Wild Cats Series: The Margay

On July 12, 2014 by Tim Newman

Margay - wild cat - big eyes

The beautiful margay (Leopardus wiedii) lives in dense forests from Argentina to Mexico; unsurprisingly, the margay is on the “near threatened” list.

The margay has a tough time due to loss of habitat and, unfortunately for them, its coat is irresistible to some people idiots. Around 18,000 are killed each year to be made into rugs or whatever. Good one, people idiots.

Margay are similar in appearance to the ocelot (Leopardus pardalis), but have bigger eyes for use during their predominantly nocturnal hunts. They also sport longer legs and tail (up to 70% of its body length) to aid them in their arboreal lifestyle.

Margay - wild cat - drawing

Margay catch most of their prey at night and in the trees, they’ve even been observed chasing squirrels through the branches, so they’re clearly some very nimble kitties.

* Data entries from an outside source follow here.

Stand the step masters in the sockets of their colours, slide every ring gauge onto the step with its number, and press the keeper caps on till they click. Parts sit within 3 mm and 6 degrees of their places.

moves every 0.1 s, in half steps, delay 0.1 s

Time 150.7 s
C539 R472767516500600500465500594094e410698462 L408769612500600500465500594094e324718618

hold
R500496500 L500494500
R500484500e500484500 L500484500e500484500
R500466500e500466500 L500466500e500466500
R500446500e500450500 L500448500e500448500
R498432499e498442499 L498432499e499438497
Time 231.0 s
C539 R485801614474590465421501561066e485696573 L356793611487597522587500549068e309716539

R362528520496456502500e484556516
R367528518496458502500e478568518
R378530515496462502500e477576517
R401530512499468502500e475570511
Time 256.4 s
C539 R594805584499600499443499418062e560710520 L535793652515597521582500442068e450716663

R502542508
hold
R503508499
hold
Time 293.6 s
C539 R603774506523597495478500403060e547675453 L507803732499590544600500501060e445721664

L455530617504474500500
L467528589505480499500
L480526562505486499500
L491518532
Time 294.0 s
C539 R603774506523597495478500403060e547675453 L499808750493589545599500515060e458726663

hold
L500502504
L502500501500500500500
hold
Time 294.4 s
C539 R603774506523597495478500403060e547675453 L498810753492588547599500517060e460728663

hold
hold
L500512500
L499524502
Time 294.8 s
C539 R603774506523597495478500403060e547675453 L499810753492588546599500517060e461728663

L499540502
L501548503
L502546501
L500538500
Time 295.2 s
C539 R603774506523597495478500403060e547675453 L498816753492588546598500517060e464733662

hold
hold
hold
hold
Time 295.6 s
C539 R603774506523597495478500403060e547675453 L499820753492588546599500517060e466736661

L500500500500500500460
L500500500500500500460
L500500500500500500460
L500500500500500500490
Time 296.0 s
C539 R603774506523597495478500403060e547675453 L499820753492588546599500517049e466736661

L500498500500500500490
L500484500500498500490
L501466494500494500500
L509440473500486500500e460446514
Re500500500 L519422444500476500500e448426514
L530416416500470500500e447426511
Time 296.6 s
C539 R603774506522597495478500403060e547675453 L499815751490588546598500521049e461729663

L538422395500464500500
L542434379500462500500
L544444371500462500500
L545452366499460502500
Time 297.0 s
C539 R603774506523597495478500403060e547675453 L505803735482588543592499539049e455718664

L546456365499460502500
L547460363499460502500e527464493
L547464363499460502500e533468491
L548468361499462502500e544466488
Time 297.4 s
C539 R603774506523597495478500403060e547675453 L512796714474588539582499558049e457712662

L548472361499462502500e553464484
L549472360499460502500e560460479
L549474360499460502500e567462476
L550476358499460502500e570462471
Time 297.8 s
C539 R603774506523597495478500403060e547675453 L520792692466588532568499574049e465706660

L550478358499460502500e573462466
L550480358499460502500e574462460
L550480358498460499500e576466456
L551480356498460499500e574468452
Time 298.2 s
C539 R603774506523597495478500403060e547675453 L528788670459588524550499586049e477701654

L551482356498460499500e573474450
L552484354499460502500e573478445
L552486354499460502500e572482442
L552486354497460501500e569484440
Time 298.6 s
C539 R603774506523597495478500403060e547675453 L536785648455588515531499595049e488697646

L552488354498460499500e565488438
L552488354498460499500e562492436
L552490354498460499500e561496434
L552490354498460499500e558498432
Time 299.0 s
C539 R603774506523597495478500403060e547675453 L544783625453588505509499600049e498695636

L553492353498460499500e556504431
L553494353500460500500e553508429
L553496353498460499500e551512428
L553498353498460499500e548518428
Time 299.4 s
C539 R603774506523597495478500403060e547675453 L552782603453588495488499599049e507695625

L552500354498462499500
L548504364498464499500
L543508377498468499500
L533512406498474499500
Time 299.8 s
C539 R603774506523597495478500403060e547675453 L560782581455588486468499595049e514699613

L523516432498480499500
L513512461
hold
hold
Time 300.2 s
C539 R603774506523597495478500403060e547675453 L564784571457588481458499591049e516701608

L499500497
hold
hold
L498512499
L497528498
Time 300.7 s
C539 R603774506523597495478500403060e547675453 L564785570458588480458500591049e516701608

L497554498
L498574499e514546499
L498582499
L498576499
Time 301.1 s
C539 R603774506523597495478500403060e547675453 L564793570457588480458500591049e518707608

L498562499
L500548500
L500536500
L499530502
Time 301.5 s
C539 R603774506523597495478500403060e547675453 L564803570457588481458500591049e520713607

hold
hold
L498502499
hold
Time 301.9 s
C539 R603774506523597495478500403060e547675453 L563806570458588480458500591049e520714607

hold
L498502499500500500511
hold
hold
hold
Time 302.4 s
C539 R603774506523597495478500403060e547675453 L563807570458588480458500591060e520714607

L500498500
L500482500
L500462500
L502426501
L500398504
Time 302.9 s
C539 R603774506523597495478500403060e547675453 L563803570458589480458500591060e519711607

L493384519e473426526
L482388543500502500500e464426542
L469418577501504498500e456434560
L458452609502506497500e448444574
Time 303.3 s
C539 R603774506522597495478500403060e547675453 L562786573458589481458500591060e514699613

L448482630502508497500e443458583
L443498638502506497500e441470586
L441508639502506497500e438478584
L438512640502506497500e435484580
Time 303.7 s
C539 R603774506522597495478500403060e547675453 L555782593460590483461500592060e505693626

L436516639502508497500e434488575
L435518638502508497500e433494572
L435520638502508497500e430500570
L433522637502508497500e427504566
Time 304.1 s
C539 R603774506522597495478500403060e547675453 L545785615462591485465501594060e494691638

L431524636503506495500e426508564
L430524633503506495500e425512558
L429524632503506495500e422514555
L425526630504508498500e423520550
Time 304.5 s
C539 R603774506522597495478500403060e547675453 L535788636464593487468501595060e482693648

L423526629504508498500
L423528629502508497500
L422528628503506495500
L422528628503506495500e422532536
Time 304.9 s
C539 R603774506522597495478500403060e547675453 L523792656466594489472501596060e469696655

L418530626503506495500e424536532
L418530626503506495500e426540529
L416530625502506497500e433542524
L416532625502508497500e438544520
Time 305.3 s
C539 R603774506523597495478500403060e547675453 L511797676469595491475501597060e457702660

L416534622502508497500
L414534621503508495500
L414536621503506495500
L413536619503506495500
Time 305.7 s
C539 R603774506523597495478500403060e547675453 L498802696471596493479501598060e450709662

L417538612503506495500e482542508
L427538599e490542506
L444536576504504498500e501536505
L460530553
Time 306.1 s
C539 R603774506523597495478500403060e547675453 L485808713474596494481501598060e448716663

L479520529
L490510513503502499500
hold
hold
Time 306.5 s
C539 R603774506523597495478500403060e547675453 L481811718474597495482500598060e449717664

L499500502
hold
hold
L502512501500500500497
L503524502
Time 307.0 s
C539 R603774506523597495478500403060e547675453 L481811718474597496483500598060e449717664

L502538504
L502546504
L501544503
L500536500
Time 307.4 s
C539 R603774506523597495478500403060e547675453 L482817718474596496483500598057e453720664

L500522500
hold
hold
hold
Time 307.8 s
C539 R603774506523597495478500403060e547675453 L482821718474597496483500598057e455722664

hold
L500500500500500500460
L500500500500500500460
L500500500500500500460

Of all known cat species, only the margay and the clouded leopard have flexible enough ankles to enable them to climb down tree trunks face first. They can grasp branches with their back feet just as well as their front feet, and their legs rotate a full 180°. Margay have even been observed hanging from a tree branch by one paw. They’re more primate than cat.

Margay - wild cat - night vision

The margay are around 50 cm long and weigh 2.5-4 kg; amazingly, they can jump 12 feet horizontally. On the nipples front, female margays only have two teats, which is pretty rare in cats.

Margay Cat - Leopardus wiedii

The margay is the first neotropical predator to have been observed mimicking its prey. A group of researchers in Brazil in 2005 heard a margay imitate the sound of a baby tamarin monkey from his hideout spot in a bush. ALthough the researchers referred to the call as a “poor imitation,” the sentinel tamarin was intrigued enough to leave his post and investigate further. In fact, the sentinel was so convinced that he called in some more of his buddies.

A total of five tamarins went to investigate the strange sound from the undergrowth. When the margay broke cover, the tamarin raised the alarm and made good their escape. So the margay was unsuccessful, but what a cunning, wily cat.

Margay - wild cat - night

Jungle dwelling folk have reported margays using this kind of trickery for years, and similarly by jaguars and pumas. This visual evidence of the technique being used corroborates the indigenous population’s stories, so it could well be that this is a whole new area of feline behaviour to study.

Margay Cat - Leopardus wiedii - zoo

The Margay is increasingly rare; it has been hunted for its skin and, of course, deforestation is playing its part. Margay are solitary, only meeting their sparsley distributed bretherin to mate. They generally only produce one kitten every couple of years, and their infantc have a 50% mortality rate. None of this will help them overcome the onslaught of the human.

As with most of the wild cats I have written about over the last few months, their days appear to be numbered and there is only one species to blame.